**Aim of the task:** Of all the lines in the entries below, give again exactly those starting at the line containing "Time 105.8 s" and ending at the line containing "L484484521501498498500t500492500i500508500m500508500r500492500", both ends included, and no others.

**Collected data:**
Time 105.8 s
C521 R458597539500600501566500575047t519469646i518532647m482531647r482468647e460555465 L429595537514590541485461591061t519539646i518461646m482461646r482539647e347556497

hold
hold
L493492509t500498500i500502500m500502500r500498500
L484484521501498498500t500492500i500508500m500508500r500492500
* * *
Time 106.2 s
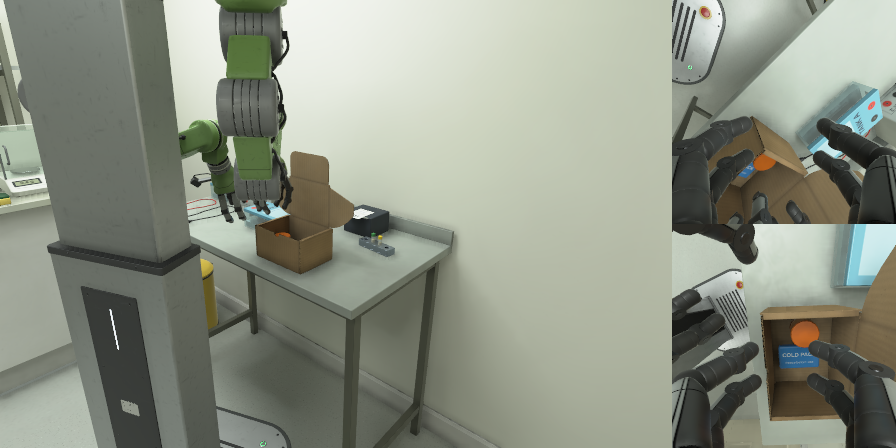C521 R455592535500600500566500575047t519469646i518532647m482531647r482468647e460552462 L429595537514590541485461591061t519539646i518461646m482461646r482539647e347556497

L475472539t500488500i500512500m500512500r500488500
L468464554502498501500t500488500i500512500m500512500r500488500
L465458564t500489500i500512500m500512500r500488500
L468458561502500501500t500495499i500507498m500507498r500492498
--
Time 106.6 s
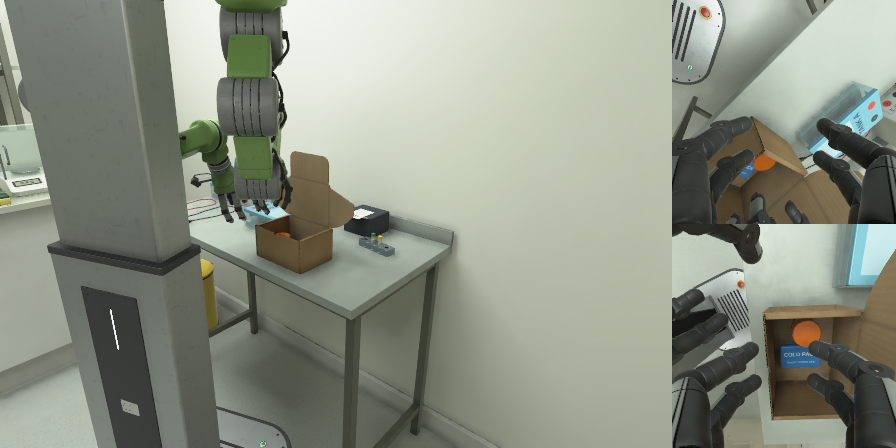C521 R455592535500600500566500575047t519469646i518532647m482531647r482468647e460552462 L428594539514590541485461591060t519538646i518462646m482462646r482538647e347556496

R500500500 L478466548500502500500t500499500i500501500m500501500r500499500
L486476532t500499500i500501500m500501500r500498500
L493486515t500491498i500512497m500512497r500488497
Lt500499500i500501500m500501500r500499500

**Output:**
Time 105.8 s
C521 R458597539500600501566500575047t519469646i518532647m482531647r482468647e460555465 L429595537514590541485461591061t519539646i518461646m482461646r482539647e347556497

hold
hold
L493492509t500498500i500502500m500502500r500498500
L484484521501498498500t500492500i500508500m500508500r500492500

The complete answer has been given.